It doesn’t matter that Manny hasn’t played in more than a month.
Nor does it bother enough folks that the reason for his absence is
a 50-game suspension after he was caught cheating
Monte Pool, McClatchy Newspapers
Baseball fans are speaking with their hands and their hearts, and they are saying they still want their Manny Ramirez.
It doesn’t matter that Manny hasn’t played in more than a month.
Nor does it bother enough folks that the reason for his absence is a 50-game suspension after he was caught cheating.
Ramirez owes his popularity to the power of perception.
What else could explain why he is closing in on 1 million votes on National League All-Star ballots? Results released this week show the Dodgers’ star fifth among NL outfielders, with 838,353 votes.
Which makes several statements, only one of which might comfort the suits running Major League Baseball: The use of performance-enhancing drugs alone is not enough to outrage the truly engaged fan.
So it wasn’t the scandal that shattered the final years of Barry Bonds’ career. It was the scandal associated with an assault on the record book by a player who required his own island and didn’t exactly project natural sunlight when dealing with the media or the public.
It wasn’t the drug allegations that disfigured the reputation of Mark McGwire. It was the drug allegations and the theft of the home run record and the feeling of betrayal when the freckled All-American lumberjack from the heartland sat before the cameras looking guilty as sin.
It’s not the cheating allegations that have Roger Clemens hiding behind his attorneys.

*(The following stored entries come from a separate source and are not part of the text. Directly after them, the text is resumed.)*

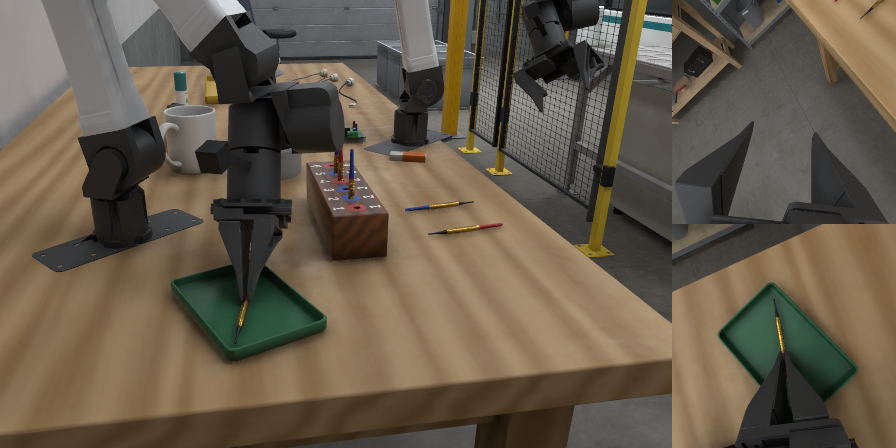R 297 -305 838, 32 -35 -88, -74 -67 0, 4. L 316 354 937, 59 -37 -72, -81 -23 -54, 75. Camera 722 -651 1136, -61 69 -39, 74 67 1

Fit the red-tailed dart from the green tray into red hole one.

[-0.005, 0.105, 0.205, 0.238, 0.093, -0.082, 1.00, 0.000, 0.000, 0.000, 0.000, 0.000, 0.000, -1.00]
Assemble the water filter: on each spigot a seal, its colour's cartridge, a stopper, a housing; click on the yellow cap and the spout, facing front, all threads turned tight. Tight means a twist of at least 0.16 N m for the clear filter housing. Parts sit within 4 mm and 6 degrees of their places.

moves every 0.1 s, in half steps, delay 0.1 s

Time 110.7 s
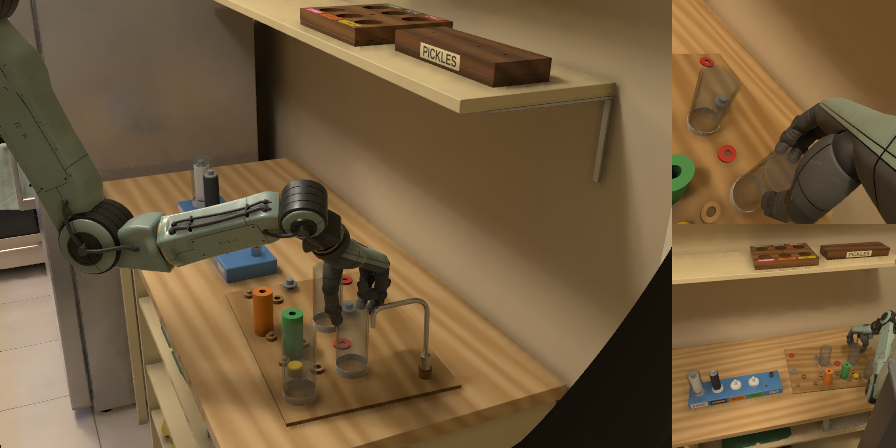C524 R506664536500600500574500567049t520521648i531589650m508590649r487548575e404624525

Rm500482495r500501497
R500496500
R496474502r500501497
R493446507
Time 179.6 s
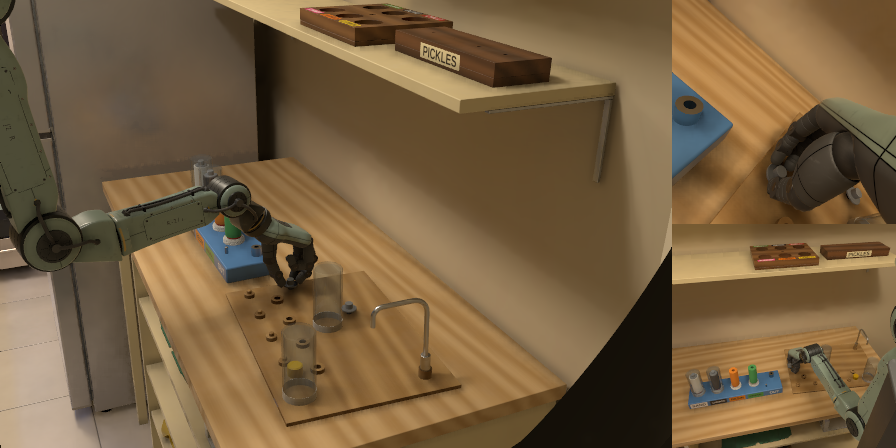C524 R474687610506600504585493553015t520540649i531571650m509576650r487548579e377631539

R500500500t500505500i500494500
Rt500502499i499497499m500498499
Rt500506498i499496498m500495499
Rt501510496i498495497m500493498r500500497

It’s the cheating allegations and the bully tactics and the duplicity behind the Cy Young awards and seeing Rocket continue to whine and insist he’s a victim.
Alex Rodriguez, nearly 1 million votes behind Tampa Bay’s Evan Longoria in the voting for AL third baseman, could have saved himself a lot of backlash had he not been so assiduous about cultivating his image.
But the soap and fragrance veneer is soiled by the dirty lies leaping off his tongue and a closet full of skeletons coming down upon his head. A-Rod is being stung by a defrauded public.
Ramirez, 37, has no such concerns. He’s not tearing up the record book, has no carefully manicured image, does not bother to cast phony shadows. He projects neither malevolence nor arrogance.
There is a bit of irony in seeing the guy who cares least about public perception being accepted by the public. He is, it seems, no more or less than we see.
Ramirez is who he is and presumably will be what he will be — a goofball who swings one of the meanest bats in history. His image is that of a big kid, Manny being Manny.
Before being suspended on May 7 after testing positive for artificial testosterone and HCG (a banned female fertility drug commonly used by those cycling off steroids), Ramirez spent a month putting up All-Star numbers. Through 27 games, he was batting .348, with six homers and 20 RBI. The Dodgers were playing well.
He was, by any measure, a legitimate All-Star.
Now, however, Manny doesn’t belong anywhere near Busch Stadium in St. Louis on July 14.
Yet we can’t come down too hard on fans, for they have the right to choose. And they’re knowledgeable enough to place Philadelphia’s Raul Ibanez, having an incredible season, atop vote-getters among outfielders. Milwaukee’s Ryan Braun is second, New York’s Carlos Beltran third and Chicago’s Alfonso Soriano fourth.
Then, just ahead of Shane Victorino and Mike Cameron, is Manny.
Which, friends, is what should provoke outrage within MLB. Such is the talent vacuum in NL outfields that a man on suspension can be fifth in the voting, trailed closely by two dudes whose names would run and hide from a marquee. And to think the late Curt Flood never made an All-Star team.
Seeing Ramirez among the leaders in the voting for the NL All-Star team is a reminder of how forgiving we can be when we don’t feel we’re being played. He doesn’t have to be perfect, or even close. And he’s not.
Nor does he come across as a con or a bully.
We’re OK with Manny being Manny because we can get behind a guy who might cheat to help himself or his team — as long as we don’t perceive pretension or an attempt to hijack our feelings.